Now, anarchists also have a hard time getting taken seriously. It's not that it never happens, but most of the time, anarchists either need to water down their own politics to the point that they are effectively just democratic socialists (at which point I wonder why you call yourself an anarchist at all, other than to give yourself some edgy cred) or they need to omit the fact that they are anarchists (by lying, avoiding the question, using a headscratcher of a euphemism, whatever). There are many reasons for all of this, a number of which could warrant whole essays in and of themselves, but the thing I want to bring attention is the manifest incuriosity of so many people—journalists, neighbours, partisans of other dogmas—to learn anything about the anarchist tradition or about anarchists. So many people are content, instead, to know nothing, or otherwise, to “know” just the things that they have been told by the police (on Twitter or in cop shows), by patriarchal figures of all kinds, by their own unexamined assumptions (which, because they have high opinions of themselves, they may simply assume to be correct assumptions), etc.

It is an unfortunate thing, then, whenever anarchists are themselves incurious about the lives, experiences, and ideas of others.

Obviously I am a bit salty as a nudist or something, and I think my ideas about nudism are worth taking seriously—but this is a broadly applicable point, that against goes beyond the specific shit that I'm into.

Many anarchists seem to understand that, with respect to adversarial ideologies (nationalism, fascism, etc.), there is a value in understanding where those ideas come from, why they are appealing to (certain kinds of) people, and so on.
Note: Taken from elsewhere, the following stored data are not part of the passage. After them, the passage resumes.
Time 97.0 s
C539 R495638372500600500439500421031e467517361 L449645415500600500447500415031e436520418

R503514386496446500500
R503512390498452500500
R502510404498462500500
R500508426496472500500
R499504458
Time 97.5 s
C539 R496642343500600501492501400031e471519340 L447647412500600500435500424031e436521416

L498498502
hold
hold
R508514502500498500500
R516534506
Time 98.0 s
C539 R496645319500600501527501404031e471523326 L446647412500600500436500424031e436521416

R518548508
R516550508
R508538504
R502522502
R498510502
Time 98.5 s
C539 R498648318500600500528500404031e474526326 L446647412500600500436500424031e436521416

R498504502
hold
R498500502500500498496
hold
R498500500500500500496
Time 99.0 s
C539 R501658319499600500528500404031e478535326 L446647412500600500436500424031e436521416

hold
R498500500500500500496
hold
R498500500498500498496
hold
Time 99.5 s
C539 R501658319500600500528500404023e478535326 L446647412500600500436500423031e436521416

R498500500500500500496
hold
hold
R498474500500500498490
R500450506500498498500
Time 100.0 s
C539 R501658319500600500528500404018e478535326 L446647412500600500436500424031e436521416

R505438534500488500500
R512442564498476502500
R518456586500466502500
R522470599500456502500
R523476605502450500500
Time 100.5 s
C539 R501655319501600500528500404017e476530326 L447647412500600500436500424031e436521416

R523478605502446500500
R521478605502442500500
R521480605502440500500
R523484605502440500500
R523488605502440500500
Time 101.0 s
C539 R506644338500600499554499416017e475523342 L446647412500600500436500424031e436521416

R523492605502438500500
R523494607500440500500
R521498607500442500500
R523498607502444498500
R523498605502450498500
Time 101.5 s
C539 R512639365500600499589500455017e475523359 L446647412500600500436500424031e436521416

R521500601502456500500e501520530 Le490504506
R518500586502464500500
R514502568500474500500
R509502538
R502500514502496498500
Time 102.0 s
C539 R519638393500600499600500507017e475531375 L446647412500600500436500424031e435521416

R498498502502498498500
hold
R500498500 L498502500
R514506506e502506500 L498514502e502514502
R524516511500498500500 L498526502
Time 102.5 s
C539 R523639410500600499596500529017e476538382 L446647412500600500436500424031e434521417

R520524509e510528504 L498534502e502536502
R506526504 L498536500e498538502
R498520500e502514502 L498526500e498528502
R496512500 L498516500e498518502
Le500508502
When it comes to conspiracy theories, many people understand that it's a good thing to familiarize oneself with the theories so that it is possible to recognize why people in our lives think the things they do, and so that we have a better chance of talking them out of it, if that's something we care to try.

But not so much with groups defined by a quality of grossness. Where did that idea that certain groups, or certain bodies, or certain activites, are gross... where did that idea come from?

An ascribed quality of eccentricity (“you're weird”) or perversity (“you're evil”) is really just the same thing, viewed from a different angle or maybe through a different lens. In either case, it terminates the possibility of any kind of serious conversation about the why of it all, the ideas or experiences that motivate a given behaviour, etc. I don't think that's ever a good thing in and of itself, even with respect to ideas and/or associated behaviours that I truly think are awful (e.g. not the ideas that are the topic of this blog!), because so long as certain things aren't up for discussion no matter what, I suspect it will be hard to figure out how and why some people—and here, I mean some people specifically—end up with these ideas and/or maybe doing some of the associated shitty things that most right-minded people worry about.

Said differently, it is my contention that the so-called eccentric, the so-called perverted, learn to be cagey about what they think and feel in a society that treats the object of their interest as something that isn't normal. To the extent that they might have something actually really bad going on, I think this makes it that much more likely that, when bad shit actually happens, it will happen in a way that is more unpredictable for everyone else (y'know, neighbours or society or whoever) because they were always so secret about where their thoughts were going, where their thoughts were taking them.

The option of nudity is not bad shit, though! And I would never want to overemphasize its importance with respect to, like, a concrete practice of anarchy (whatever that means for you, and assuming it would be important to you at all), but I do think there are several things to be said about body freedom, the benefits of ridding ourselves of anxieties about nudity, all sorts of incidental benefits with respect to projects we may already be engaged in (such as collective living projects), and so on.

This can't happen, though, so long as the idea of an option of nudity is considered just a weird thing that only “some people” are into, and that (supposedly) has no implications for anyone else.